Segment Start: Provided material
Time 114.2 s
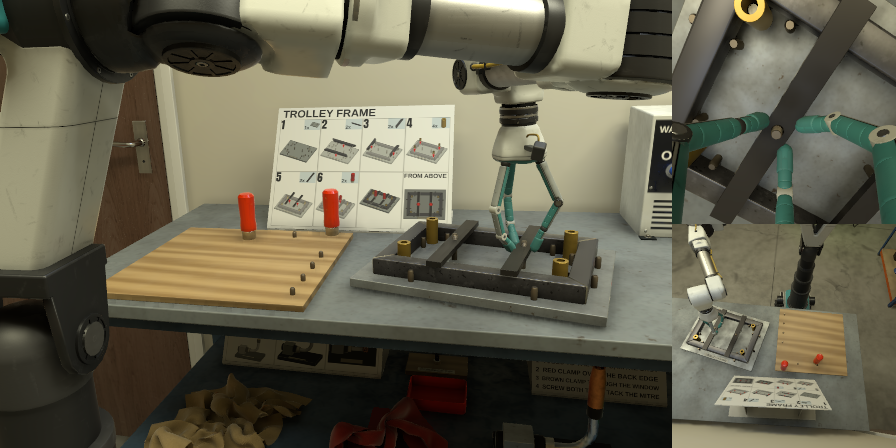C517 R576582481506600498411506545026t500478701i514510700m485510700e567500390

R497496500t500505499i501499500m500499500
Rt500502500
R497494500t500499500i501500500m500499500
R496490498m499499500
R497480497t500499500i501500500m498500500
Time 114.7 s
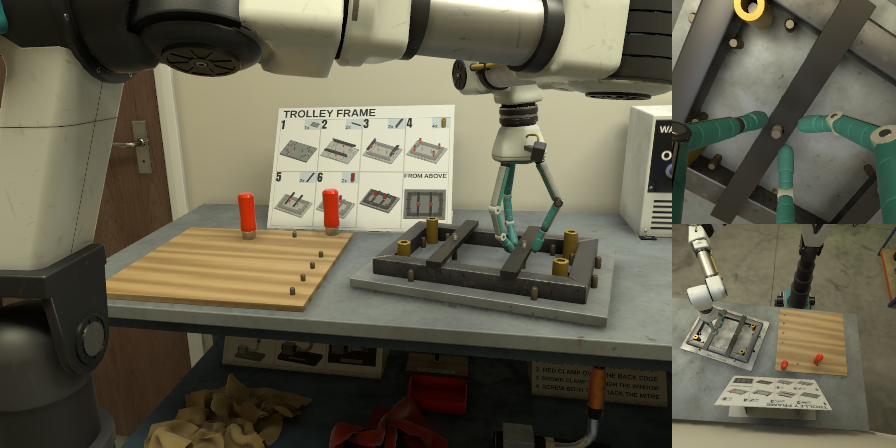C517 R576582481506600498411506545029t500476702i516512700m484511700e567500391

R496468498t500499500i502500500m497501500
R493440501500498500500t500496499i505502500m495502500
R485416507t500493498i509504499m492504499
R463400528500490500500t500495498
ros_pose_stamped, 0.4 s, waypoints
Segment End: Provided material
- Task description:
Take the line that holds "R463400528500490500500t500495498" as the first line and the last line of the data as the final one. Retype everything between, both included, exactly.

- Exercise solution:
R463400528500490500500t500495498
ros_pose_stamped, 0.4 s, waypoints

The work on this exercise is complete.